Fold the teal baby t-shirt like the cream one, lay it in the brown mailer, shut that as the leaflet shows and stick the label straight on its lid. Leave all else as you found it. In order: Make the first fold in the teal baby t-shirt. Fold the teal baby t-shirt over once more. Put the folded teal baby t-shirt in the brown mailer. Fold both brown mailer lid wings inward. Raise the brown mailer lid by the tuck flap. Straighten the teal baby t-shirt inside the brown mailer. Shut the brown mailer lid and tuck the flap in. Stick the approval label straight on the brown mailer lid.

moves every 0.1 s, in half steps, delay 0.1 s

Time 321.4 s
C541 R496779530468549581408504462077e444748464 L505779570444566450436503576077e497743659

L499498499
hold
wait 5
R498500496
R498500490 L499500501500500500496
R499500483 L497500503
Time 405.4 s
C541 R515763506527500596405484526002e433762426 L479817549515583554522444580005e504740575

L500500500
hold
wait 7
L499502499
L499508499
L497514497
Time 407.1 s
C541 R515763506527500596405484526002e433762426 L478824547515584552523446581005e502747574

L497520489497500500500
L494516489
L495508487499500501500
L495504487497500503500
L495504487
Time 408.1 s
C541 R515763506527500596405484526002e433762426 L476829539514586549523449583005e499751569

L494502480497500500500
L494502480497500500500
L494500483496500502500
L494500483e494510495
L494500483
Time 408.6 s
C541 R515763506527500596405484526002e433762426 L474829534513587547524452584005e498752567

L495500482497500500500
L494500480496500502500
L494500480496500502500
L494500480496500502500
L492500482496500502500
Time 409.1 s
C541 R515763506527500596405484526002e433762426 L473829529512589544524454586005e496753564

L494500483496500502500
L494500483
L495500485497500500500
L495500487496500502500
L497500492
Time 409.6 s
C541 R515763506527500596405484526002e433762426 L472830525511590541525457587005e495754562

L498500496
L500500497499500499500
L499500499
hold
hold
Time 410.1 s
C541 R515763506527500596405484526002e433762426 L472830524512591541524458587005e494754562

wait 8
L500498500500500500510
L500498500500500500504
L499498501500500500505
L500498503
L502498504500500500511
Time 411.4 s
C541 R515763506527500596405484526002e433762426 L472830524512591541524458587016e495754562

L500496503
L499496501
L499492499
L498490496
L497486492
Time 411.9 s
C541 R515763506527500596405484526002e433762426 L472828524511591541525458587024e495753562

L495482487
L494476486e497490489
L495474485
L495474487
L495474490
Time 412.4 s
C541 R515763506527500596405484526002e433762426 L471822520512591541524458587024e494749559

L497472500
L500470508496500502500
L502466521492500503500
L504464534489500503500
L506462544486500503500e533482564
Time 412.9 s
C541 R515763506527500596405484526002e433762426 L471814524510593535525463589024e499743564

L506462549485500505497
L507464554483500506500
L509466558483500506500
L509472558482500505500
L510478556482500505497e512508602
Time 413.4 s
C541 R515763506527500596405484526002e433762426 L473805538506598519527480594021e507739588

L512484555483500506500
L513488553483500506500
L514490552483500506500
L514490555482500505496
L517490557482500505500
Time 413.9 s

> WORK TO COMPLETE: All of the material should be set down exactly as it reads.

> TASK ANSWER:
Fold the teal baby t-shirt like the cream one, lay it in the brown mailer, shut that as the leaflet shows and stick the label straight on its lid. Leave all else as you found it. In order: Make the first fold in the teal baby t-shirt. Fold the teal baby t-shirt over once more. Put the folded teal baby t-shirt in the brown mailer. Fold both brown mailer lid wings inward. Raise the brown mailer lid by the tuck flap. Straighten the teal baby t-shirt inside the brown mailer. Shut the brown mailer lid and tuck the flap in. Stick the approval label straight on the brown mailer lid.

moves every 0.1 s, in half steps, delay 0.1 s

Time 321.4 s
C541 R496779530468549581408504462077e444748464 L505779570444566450436503576077e497743659

L499498499
hold
wait 5
R498500496
R498500490 L499500501500500500496
R499500483 L497500503
Time 405.4 s
C541 R515763506527500596405484526002e433762426 L479817549515583554522444580005e504740575

L500500500
hold
wait 7
L499502499
L499508499
L497514497
Time 407.1 s
C541 R515763506527500596405484526002e433762426 L478824547515584552523446581005e502747574

L497520489497500500500
L494516489
L495508487499500501500
L495504487497500503500
L495504487
Time 408.1 s
C541 R515763506527500596405484526002e433762426 L476829539514586549523449583005e499751569

L494502480497500500500
L494502480497500500500
L494500483496500502500
L494500483e494510495
L494500483
Time 408.6 s
C541 R515763506527500596405484526002e433762426 L474829534513587547524452584005e498752567

L495500482497500500500
L494500480496500502500
L494500480496500502500
L494500480496500502500
L492500482496500502500
Time 409.1 s
C541 R515763506527500596405484526002e433762426 L473829529512589544524454586005e496753564

L494500483496500502500
L494500483
L495500485497500500500
L495500487496500502500
L497500492
Time 409.6 s
C541 R515763506527500596405484526002e433762426 L472830525511590541525457587005e495754562

L498500496
L500500497499500499500
L499500499
hold
hold
Time 410.1 s
C541 R515763506527500596405484526002e433762426 L472830524512591541524458587005e494754562

wait 8
L500498500500500500510
L500498500500500500504
L499498501500500500505
L500498503
L502498504500500500511
Time 411.4 s
C541 R515763506527500596405484526002e433762426 L472830524512591541524458587016e495754562

L500496503
L499496501
L499492499
L498490496
L497486492
Time 411.9 s
C541 R515763506527500596405484526002e433762426 L472828524511591541525458587024e495753562

L495482487
L494476486e497490489
L495474485
L495474487
L495474490
Time 412.4 s
C541 R515763506527500596405484526002e433762426 L471822520512591541524458587024e494749559

L497472500
L500470508496500502500
L502466521492500503500
L504464534489500503500
L506462544486500503500e533482564
Time 412.9 s
C541 R515763506527500596405484526002e433762426 L471814524510593535525463589024e499743564

L506462549485500505497
L507464554483500506500
L509466558483500506500
L509472558482500505500
L510478556482500505497e512508602
Time 413.4 s
C541 R515763506527500596405484526002e433762426 L473805538506598519527480594021e507739588

L512484555483500506500
L513488553483500506500
L514490552483500506500
L514490555482500505496
L517490557482500505500
Time 413.9 s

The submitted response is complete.